Doing the same in WPF would have required me to write a class that implements the IValueConverter and then pass in the instance of my model as a parameter. So the syntax would look like below.

[Note that I am following the C#/XAML naming conventions, so my property names have the first letter of each word capitalized: FirstName, LastName.]

<Application.Resources>

    <local:StringToUpperCaseConverter x:Key=”stringConverter”/>

    <local:Person x:Key=”person” FirstName=”Pavan” LastName=”Podila”/>

</Application.Resources>

<Label Content=”{Binding Path=FirstName, Converter={StaticResource stringConverter}}”/>

Also my converter class would look like this:

    [ValueConversion(typeof (string), typeof (string))]

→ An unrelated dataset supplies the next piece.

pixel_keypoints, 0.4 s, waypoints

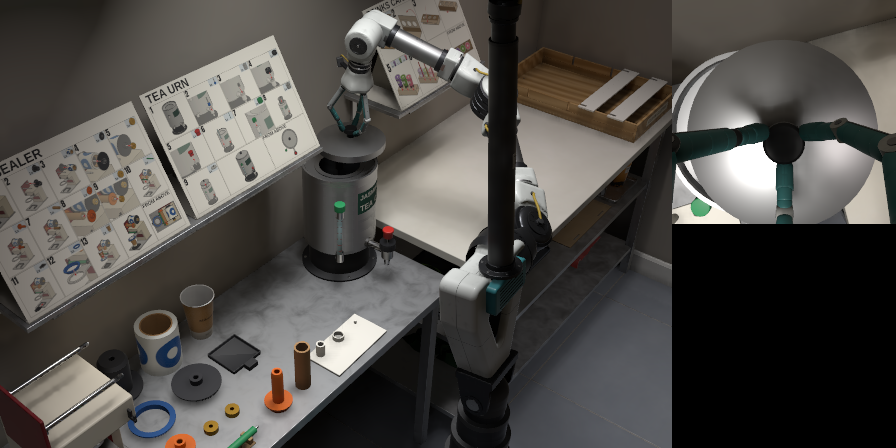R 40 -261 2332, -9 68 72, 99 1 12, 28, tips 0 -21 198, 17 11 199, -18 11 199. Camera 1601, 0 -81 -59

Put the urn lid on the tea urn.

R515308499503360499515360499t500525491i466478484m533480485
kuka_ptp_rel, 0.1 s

    public class StringToUpperCaseConverter : IValueConverter

    {

        public object Convert(object value, Type targetType, object parameter, CultureInfo culture)

        {

            string firstName = (string)value;

            return “FirstName: “ + firstName.ToUpper();

        }

 

        public object ConvertBack(object value, Type targetType, object parameter, CultureInfo culture)

        {

            return null;

        }

    }

That definitely is a lot more typing to do than the Flex’s approach. I see this is as a major benefit in Flex which I would love to have in WPF.

 

MXML components

    MXML components are reusable views in your application. Say you have a photo-viewer application that shows a list of photos. Each photo could be wrapped inside a MXML component that shows other information about the photo when you click on it. The view of the photo and the interaction can be captured inside this component and can be reused throughout your application. These components can also behave like the DataTemplates in WPF. You can create a property on the MXML component and set that as the model object. Inside the component you can data-bind to the properties of the model thus simulating the DataTemplate. Note that the property you create on your MXML component is your DataContext.

    ItemTemplates in WPF have a direct one-one mapping with the ItemRenderers in Flex. List based controls use the ItemRenderers to render each item in the list. Here is a simple example of an inline ItemRenderer.

<mx:DataGridColumn headerText=”Online” dataField=”online”>

<mx:itemRenderer>

<mx:Component>

<mx:CheckBox click=”data.online=!data.online” selected=”{data.online}”/>

</mx:Component>                        

</mx:itemRenderer>

</mx:DataGridColumn>

 

You can also create a separate MXML file, say Checkbox.mxml, that encapsulates the component. In that case you provide the name of the component to the itemRenderer property (itemRenderer=”Checkbox”, assuming Checkbox.mxml is in the same directory).

CSS styles, skins

    Styling a Flex application means creating a CSS file (or a group of CSS files) that provides the appearance for the different UI elements. Most CSS files would include customized values for many of the UI element properties. But if you want more fine-grained control on the appearance one can also create something called the Skins. A skin file is also a CSS file but can include components from a compiled SWF file. The SWF may have custom rendered skins, also called programmatic skins. Here is a nice article on creating skins for Flex.

Packaging into SWC, SWF and modules

    SWF is the final version of a compiled Flex application. It may also have a bunch of dependencies on Actionscript/Component libraries. These libraries are compiled as SWC. The other option for packaging is to use Flex Modules. Bruce Phillips did a good post on this topic and covers all the necessary material.